Subquadratic, a company developing a novel generative AI model, launched today with $29 million in seed funding.
The new large language model, called SubQ, uses a subquadratic architecture that greatly increases the context window-the amount of information the AI can process at once-without a proportional increase in compute power. The company claims it outperforms other state-of-the-art models on speed and accuracy.
Where industry standard models max out at 128,000 tokens, and frontier cloud models like Claude Sonnet 4.7 and Gemini 3.1 Pro reach 1 million tokens, SubQ can handle up to 12 million tokens-equivalent to about 9 million words or nearly 120 books.
To achieve this, co-founders Justin Dangel (CEO) and Alexander Whedon (CTO) engineered a proprietary transformer architecture that replaces dense attention with sparse attention. Traditional transformers compare every token to every other token, creating a quadratic scaling problem where doubling input quadruples compute. Subquadratic's approach achieves linear scaling, so doubling input only doubles compute.

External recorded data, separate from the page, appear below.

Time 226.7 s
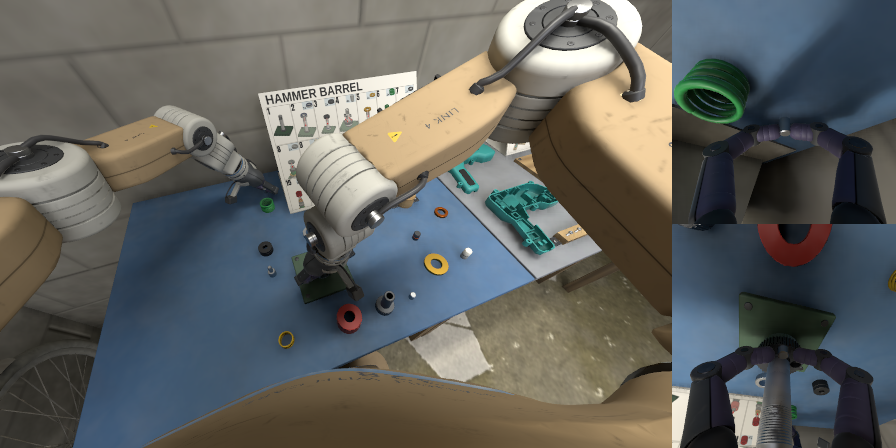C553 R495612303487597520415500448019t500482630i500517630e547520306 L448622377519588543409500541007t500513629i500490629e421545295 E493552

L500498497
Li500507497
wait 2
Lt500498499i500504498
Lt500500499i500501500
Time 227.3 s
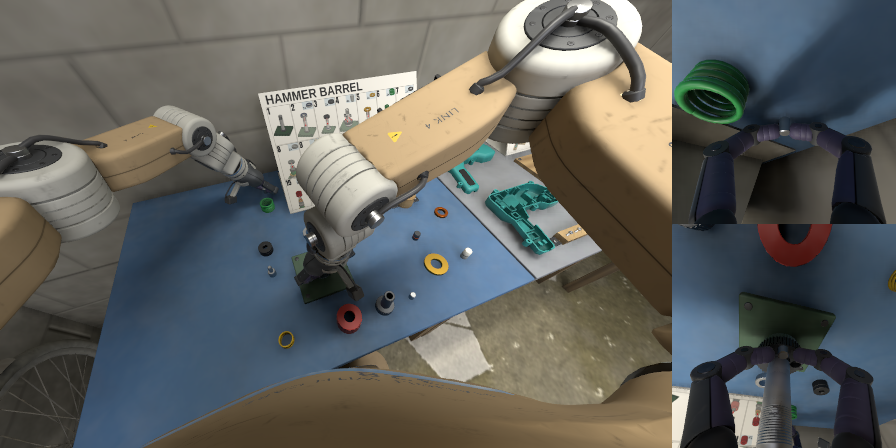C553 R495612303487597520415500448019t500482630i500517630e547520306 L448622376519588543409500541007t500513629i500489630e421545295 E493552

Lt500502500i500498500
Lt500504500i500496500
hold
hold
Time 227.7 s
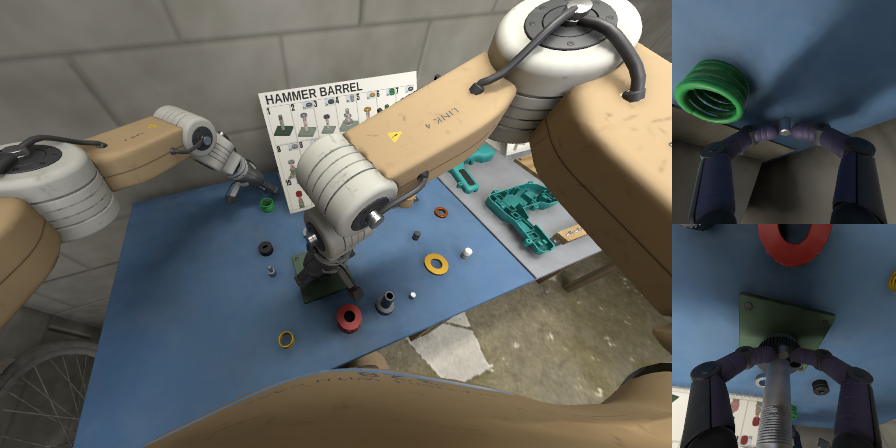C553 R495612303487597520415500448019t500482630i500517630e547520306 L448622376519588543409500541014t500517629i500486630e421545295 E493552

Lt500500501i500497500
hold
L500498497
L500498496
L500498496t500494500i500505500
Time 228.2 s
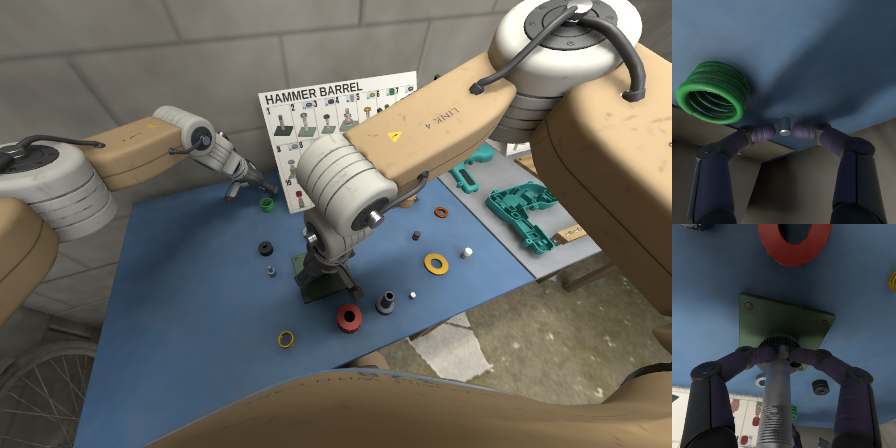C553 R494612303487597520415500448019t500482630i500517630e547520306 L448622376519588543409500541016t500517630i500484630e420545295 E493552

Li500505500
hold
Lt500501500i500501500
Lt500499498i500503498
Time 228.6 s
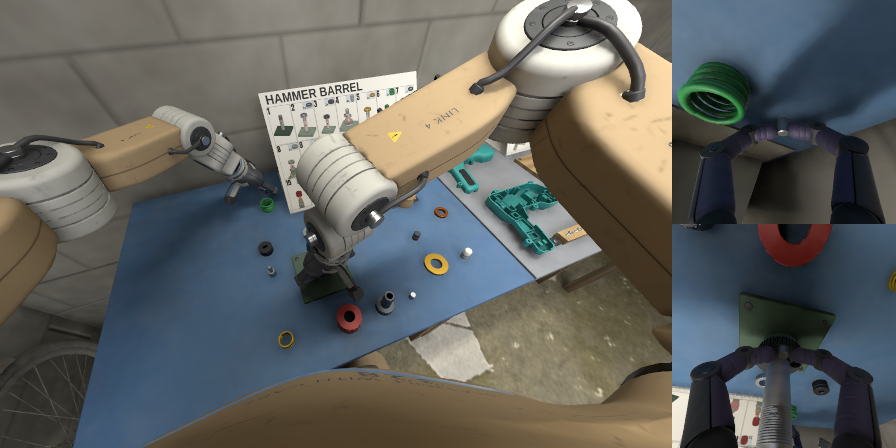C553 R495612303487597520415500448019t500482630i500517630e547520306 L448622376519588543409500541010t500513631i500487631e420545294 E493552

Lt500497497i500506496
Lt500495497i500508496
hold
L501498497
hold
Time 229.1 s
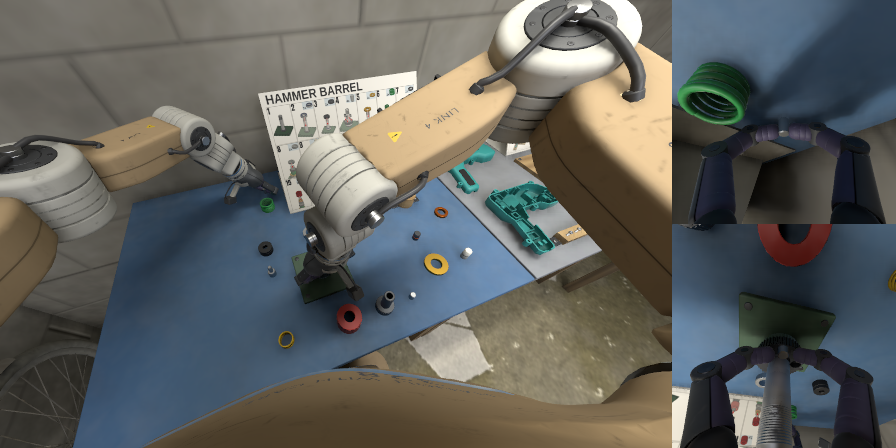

The company reports SubQ is more than 50 times faster and 50 times less expensive than leading frontier models at 1 million tokens while maintaining higher accuracy. At full 12 million-token capacity, compute requirements are reduced by nearly 1,000 times. On the RULER 128K benchmark, SubQ scored 95% accuracy at $8, versus 94% accuracy at $2,600 for Claude Opus-a 300x cost reduction.

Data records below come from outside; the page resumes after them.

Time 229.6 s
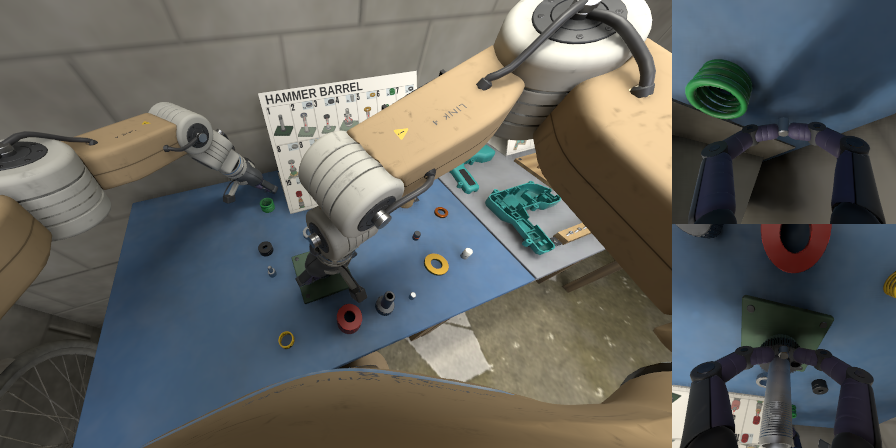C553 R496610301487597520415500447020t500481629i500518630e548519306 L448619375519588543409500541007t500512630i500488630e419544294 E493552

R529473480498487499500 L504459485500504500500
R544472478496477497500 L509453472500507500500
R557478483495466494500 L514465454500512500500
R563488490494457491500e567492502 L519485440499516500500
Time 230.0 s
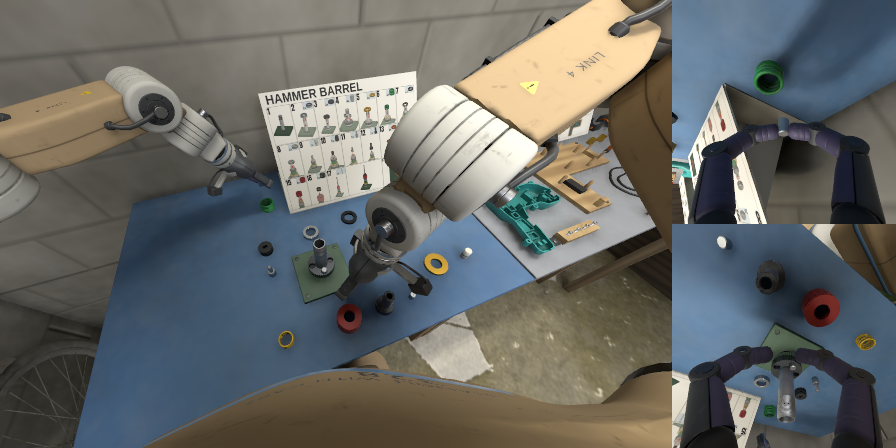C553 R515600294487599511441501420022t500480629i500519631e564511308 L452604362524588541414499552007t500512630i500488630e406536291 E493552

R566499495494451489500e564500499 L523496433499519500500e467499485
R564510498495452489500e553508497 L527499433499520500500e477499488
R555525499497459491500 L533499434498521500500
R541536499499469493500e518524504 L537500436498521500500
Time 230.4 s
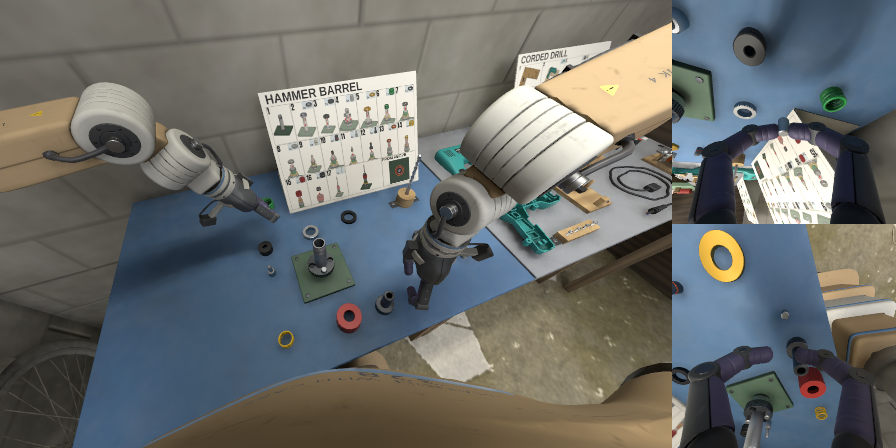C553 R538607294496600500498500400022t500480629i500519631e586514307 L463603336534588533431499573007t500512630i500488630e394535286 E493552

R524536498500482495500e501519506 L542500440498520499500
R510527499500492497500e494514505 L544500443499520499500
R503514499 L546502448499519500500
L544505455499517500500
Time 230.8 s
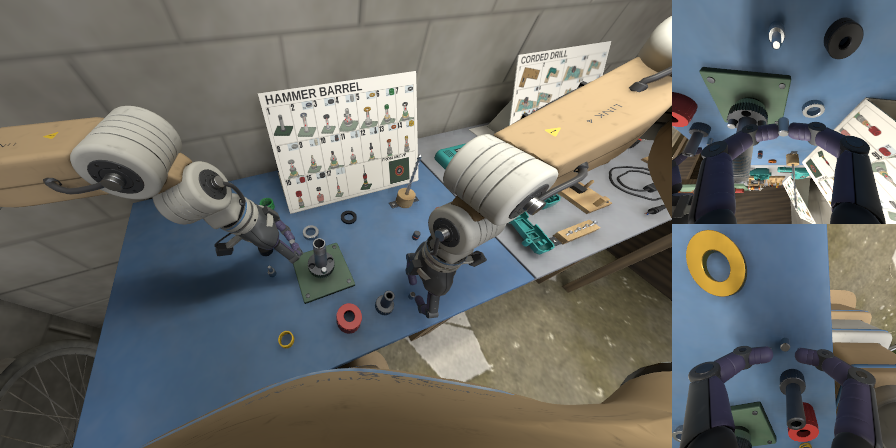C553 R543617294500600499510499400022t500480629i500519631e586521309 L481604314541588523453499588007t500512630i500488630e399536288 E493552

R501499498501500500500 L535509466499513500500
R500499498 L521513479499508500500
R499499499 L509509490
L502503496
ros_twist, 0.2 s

Subquadratic is launching the SubQ API for developers and enterprises, and SubQ Code, a coding agent that loads entire codebases into a single context window. The company also plans a search product initially free.
Investors include Javier Villamizar (former SoftBank Vision Fund partner), Justin Mateen (Tinder co-founder), and early investors in Anthropic, OpenAI, Stripe, and Brex.